1, 1+100, 2, 2+100, 3, 3+100, 4, 4+100, 5, 5+100, 6, 6+100…

You can see these values defined as wrun and hrun, here:

    if (w>h) {
      x = w/2-(w-h)/2-1;
      y = h/2;
      wrun=w-h+1;
      hrun=0;
    } else {
      x = w/2;
      y = h/2+(h-w)/2;
      wrun=0;
      hrun=h-w;
    }

That is how Winder is able to return a correct rectangular mapping given only the width and height of the image, and no other information.

Also note that the “center” is also no longer the center. it is offset by half the difference in edge length. For example, if the image is 50 pixels higher than wide, the initial center position is 25 pixels higher.

x = w/2;
y = h/2+(h-w)/2;

Hi,

What you say it makes perfect sense - only that i was thinking in those terms … oh well. I saw your answer after i actually fixed my own code to do the spiral. And now works well with any n x m matrix.
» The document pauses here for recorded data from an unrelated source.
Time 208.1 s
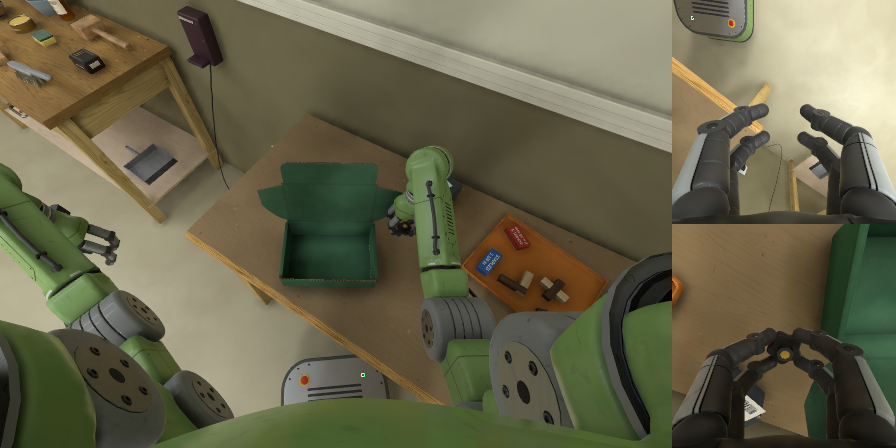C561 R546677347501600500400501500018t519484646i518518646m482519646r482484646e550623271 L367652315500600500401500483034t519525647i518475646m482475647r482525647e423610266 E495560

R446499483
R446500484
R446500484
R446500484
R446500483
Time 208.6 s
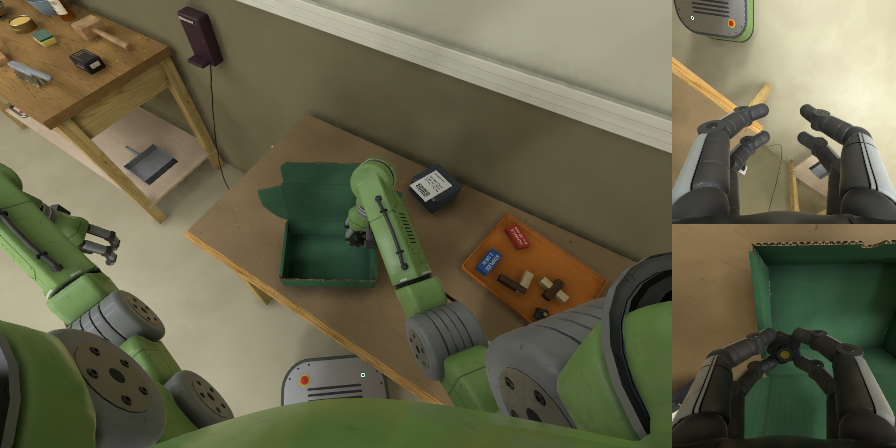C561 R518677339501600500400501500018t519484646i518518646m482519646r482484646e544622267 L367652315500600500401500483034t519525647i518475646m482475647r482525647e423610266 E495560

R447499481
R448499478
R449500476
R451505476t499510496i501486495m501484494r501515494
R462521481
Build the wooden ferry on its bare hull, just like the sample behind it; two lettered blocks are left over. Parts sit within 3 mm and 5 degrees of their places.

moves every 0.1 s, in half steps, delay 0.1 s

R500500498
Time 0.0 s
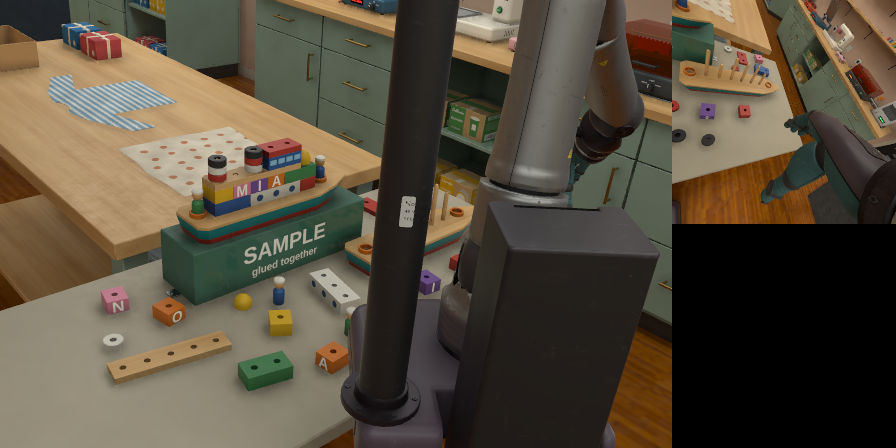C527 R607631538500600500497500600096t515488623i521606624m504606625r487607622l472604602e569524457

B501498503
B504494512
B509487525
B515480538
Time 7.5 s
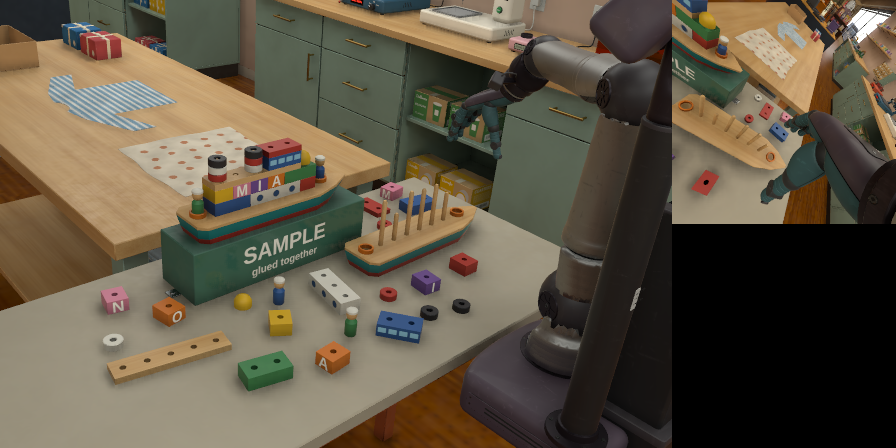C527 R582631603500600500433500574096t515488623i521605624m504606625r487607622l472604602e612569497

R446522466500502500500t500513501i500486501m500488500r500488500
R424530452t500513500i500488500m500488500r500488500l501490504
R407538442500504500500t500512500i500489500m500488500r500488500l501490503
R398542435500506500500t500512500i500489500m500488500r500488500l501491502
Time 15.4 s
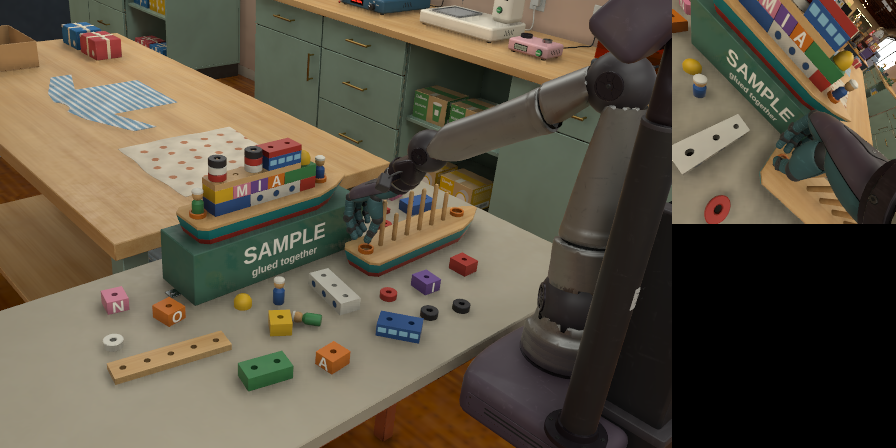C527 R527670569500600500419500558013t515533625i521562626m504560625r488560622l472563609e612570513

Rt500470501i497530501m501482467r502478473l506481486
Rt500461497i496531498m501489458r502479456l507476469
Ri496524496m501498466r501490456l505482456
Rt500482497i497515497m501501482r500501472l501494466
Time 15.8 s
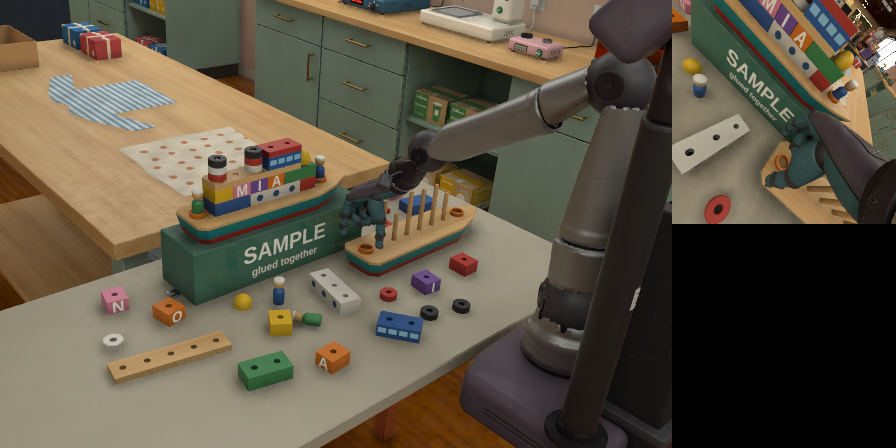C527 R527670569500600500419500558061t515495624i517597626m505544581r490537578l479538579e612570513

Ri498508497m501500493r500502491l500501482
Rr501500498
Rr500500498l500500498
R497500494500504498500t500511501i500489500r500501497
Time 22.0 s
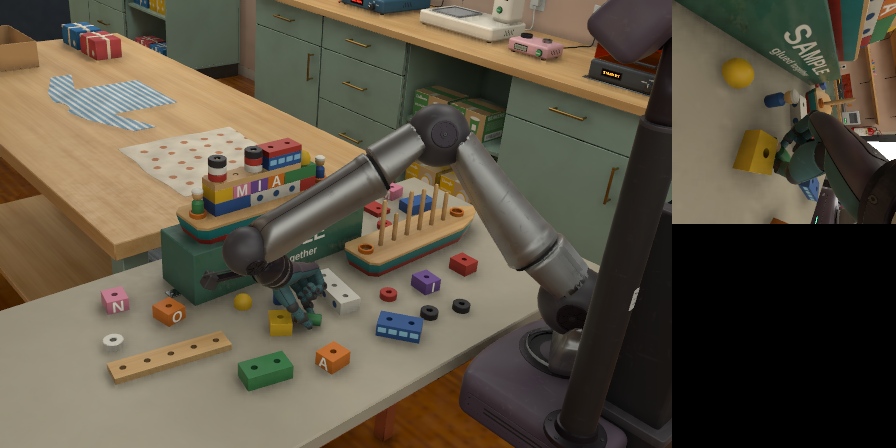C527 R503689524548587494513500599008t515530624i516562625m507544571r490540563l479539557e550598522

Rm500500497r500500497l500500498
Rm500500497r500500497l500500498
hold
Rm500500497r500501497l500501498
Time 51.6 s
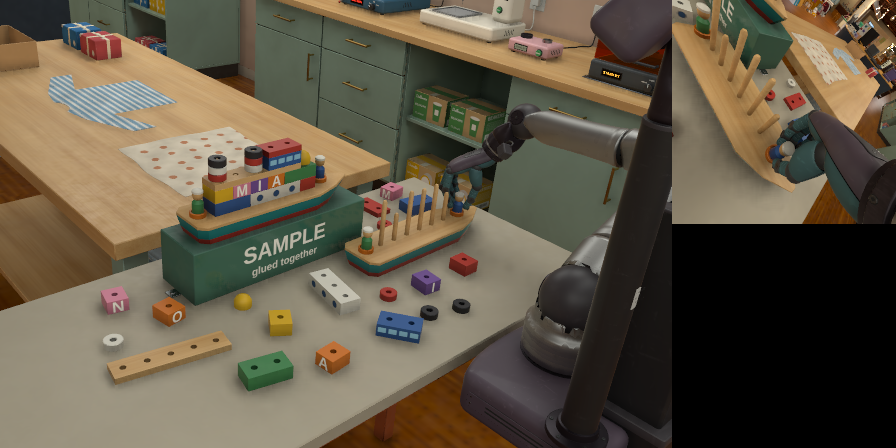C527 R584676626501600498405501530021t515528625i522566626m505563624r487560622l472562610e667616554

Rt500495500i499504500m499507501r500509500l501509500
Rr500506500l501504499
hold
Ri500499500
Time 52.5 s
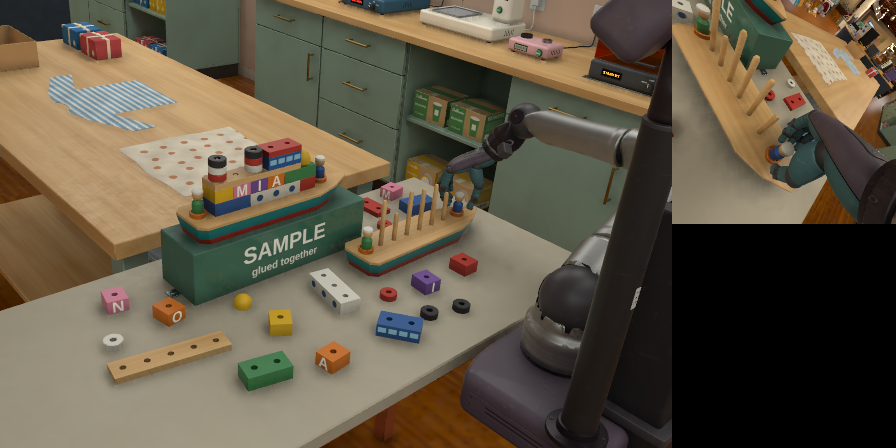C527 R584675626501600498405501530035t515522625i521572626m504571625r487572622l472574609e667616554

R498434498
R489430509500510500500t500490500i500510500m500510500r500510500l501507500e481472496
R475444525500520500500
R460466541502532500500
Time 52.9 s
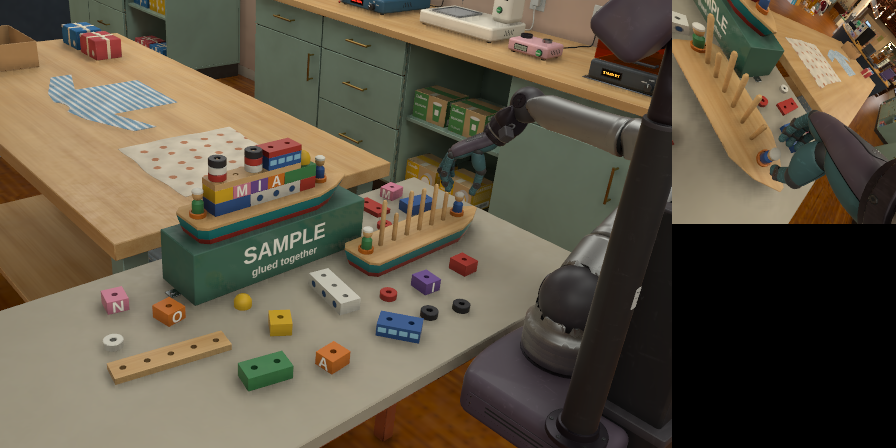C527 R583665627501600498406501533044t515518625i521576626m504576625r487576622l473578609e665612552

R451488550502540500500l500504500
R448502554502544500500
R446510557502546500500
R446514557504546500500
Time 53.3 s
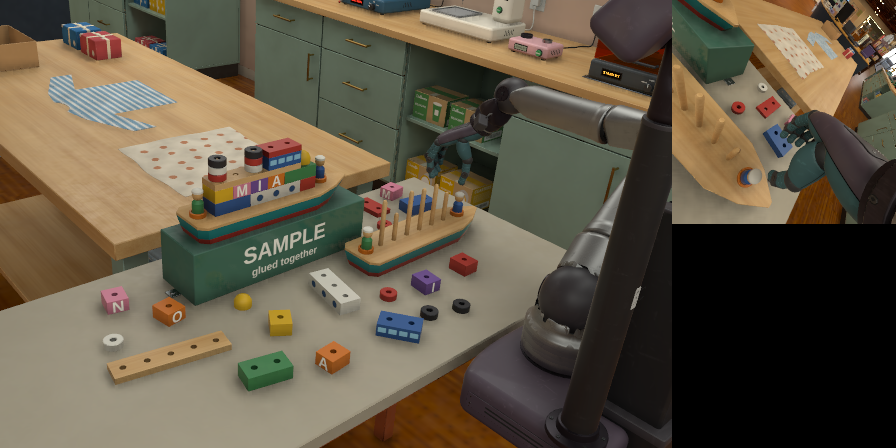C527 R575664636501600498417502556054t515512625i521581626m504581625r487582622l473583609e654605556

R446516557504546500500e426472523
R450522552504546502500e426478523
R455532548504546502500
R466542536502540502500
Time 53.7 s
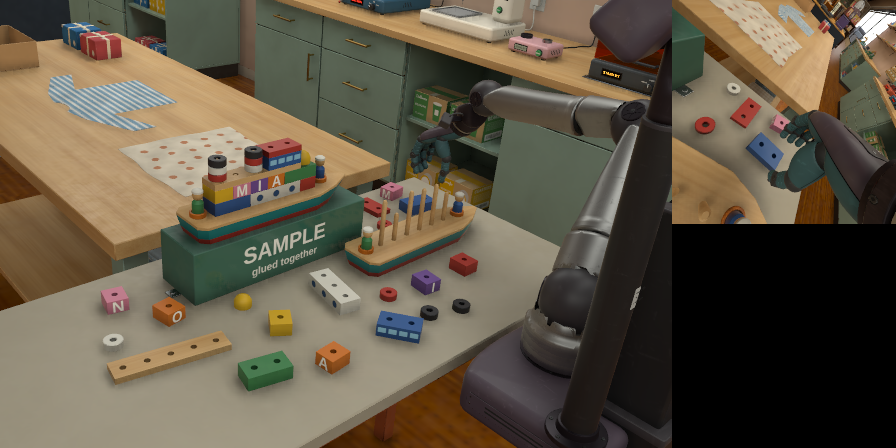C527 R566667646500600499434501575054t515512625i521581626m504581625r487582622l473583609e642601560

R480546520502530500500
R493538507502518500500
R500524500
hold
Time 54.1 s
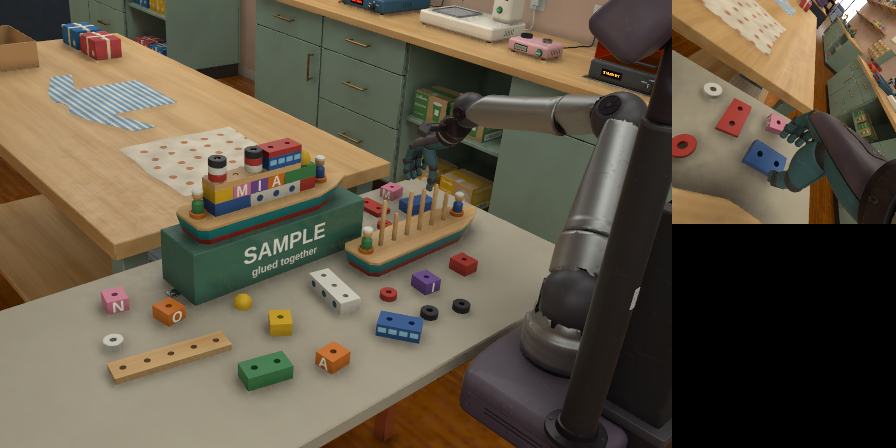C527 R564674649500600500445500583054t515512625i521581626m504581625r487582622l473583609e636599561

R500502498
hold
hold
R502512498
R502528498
here it is the results, FINALY :wink:

and here it is my spiral code - evidently in R:

spiral1.decomp <- function(r1, c1){
require(pracma)
# for any matrix, with no. rows r1 > 3, and no.cols c1 >3
new <- data.frame()
if(r1<=c1) n1 <- ceil(r1/2) else n1 <- ceil(c1/2)
if(r1<= c1 & mod(r1, 2)==1 | r1 > c1 & mod(c1,2)==1){
for (i in 1:(n1-1)){
yc1 <- seq(i, (c1-i))
xr1 <- rep(i, length(yc1))
xr2 <- seq(i, (r1-i))
yc2 <- rep((c1-i+1), length(xr2))
yc3<- seq((c1-i+1),(i+1))
xr3 <- rep((r1-i+1), length(yc3))
xr4 <- seq((r1-i+1), (i+1))
yc4 <- rep(i, length(xr4))
m1 <- data.frame(xr=c(xr1, xr2, xr3, xr4), yc=c(yc1, yc2, yc3, yc4))
new <- rbind(new, m1)
} 
i<- n1
if(r1<=c1){
if (c1-n1!=1) yc1 <- seq(i, c1-1) else yc1 <- i
xr1 <- rep(i, length(yc1))
} else {
if(r1-n1!=1) xr1 <- seq(i, r1-1) else xr1 <- i
yc1 <- rep(i, length(xr1))
}
m1 <- data.frame(xr=xr1, yc=yc1)
new <- rbind(new, m1)
} else {
for (i in 1:n1){
yc1 <- seq(i, (c1-i))
xr1 <- rep(i, length(yc1))
xr2 <- seq(i, (r1-i))
yc2 <- rep((c1-i+1), length(xr2))
yc3<- seq((c1-i+1),(i+1))
xr3 <- rep((r1-i+1), length(yc3))
xr4 <- seq((r1-i+1), (i+1))
yc4 <- rep(i, length(xr4))
m1 <- data.frame(xr=c(xr1, xr2, xr3, xr4), yc=c(yc1, yc2, yc3, yc4))
new <- rbind(new, m1)
} 
}
return(new)
}

Not the most elegant code, or fast, but it definitely works, which is what i asked up to now. Thanks for sending me the spiral challenge, i saw code on the internet for it in python and C++ and so on, but none in R, so at least i am happy i was able to do it in the end. I am sure it can be done better in R though.